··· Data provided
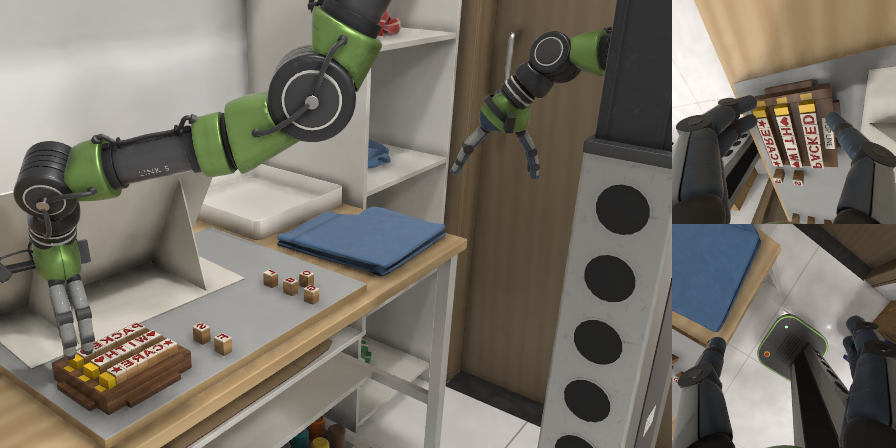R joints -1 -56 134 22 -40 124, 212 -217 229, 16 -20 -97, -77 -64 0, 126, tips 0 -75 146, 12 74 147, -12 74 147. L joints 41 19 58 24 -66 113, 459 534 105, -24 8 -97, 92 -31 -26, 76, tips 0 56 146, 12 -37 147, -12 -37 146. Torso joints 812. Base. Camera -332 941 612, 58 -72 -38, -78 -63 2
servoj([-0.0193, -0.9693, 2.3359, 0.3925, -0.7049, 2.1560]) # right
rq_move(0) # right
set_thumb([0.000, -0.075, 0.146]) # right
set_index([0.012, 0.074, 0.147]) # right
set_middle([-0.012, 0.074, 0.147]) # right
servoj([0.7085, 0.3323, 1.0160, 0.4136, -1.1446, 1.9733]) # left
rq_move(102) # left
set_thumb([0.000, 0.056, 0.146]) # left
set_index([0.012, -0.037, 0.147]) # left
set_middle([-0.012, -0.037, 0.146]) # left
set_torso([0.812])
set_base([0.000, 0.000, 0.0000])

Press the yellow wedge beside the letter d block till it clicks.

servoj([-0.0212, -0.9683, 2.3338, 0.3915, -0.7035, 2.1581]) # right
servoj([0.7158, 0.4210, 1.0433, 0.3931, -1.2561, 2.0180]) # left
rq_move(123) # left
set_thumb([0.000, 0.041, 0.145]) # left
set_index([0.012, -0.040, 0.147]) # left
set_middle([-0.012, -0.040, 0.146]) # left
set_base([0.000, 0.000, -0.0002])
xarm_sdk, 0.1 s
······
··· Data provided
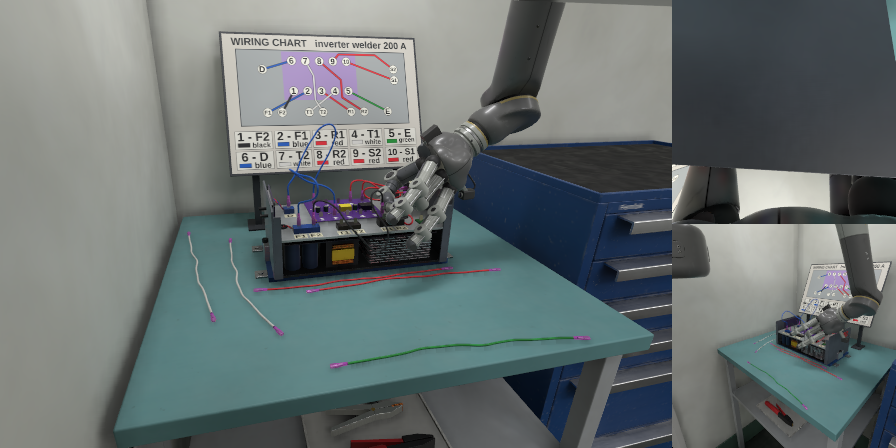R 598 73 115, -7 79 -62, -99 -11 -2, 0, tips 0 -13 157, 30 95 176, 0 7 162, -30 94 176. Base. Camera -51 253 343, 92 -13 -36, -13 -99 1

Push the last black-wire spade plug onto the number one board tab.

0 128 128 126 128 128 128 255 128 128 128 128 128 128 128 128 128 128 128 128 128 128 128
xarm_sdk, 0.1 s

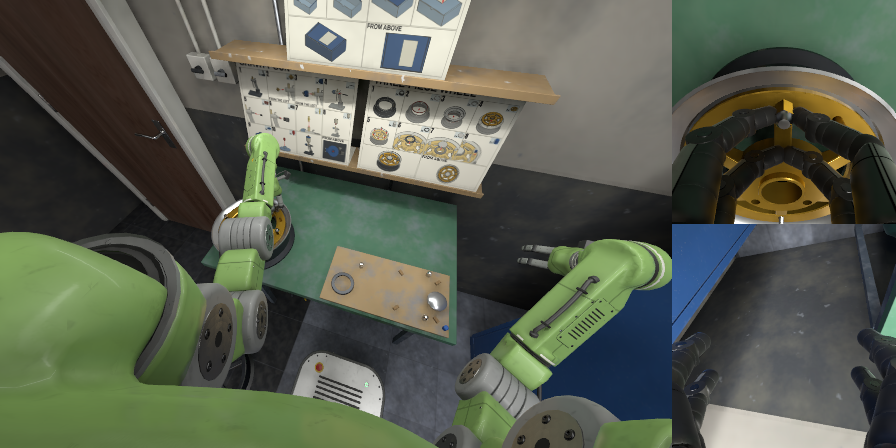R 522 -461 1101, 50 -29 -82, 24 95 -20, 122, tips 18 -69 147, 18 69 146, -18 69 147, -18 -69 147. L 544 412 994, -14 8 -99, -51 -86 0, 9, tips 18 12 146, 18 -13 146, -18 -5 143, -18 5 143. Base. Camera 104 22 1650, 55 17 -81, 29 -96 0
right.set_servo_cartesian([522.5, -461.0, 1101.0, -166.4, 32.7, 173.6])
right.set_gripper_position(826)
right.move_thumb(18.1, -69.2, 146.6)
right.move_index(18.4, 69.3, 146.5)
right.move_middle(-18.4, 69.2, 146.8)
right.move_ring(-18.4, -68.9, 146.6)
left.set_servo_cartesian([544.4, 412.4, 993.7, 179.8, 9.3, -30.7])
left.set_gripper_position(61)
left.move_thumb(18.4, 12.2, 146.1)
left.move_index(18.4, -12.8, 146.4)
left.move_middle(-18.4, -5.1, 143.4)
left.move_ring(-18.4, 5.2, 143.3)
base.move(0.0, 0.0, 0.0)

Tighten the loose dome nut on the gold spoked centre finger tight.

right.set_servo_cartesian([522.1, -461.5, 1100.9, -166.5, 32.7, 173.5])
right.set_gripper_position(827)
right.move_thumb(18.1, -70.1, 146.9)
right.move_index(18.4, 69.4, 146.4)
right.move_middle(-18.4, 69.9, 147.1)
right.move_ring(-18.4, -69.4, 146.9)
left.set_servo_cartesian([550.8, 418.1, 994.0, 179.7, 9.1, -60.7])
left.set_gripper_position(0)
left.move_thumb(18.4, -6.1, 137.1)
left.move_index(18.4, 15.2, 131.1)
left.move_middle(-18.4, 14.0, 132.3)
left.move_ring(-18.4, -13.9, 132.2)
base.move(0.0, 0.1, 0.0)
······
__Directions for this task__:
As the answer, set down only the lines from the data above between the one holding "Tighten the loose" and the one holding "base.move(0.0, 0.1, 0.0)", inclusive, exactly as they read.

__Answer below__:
Tighten the loose dome nut on the gold spoked centre finger tight.

right.set_servo_cartesian([522.1, -461.5, 1100.9, -166.5, 32.7, 173.5])
right.set_gripper_position(827)
right.move_thumb(18.1, -70.1, 146.9)
right.move_index(18.4, 69.4, 146.4)
right.move_middle(-18.4, 69.9, 147.1)
right.move_ring(-18.4, -69.4, 146.9)
left.set_servo_cartesian([550.8, 418.1, 994.0, 179.7, 9.1, -60.7])
left.set_gripper_position(0)
left.move_thumb(18.4, -6.1, 137.1)
left.move_index(18.4, 15.2, 131.1)
left.move_middle(-18.4, 14.0, 132.3)
left.move_ring(-18.4, -13.9, 132.2)
base.move(0.0, 0.1, 0.0)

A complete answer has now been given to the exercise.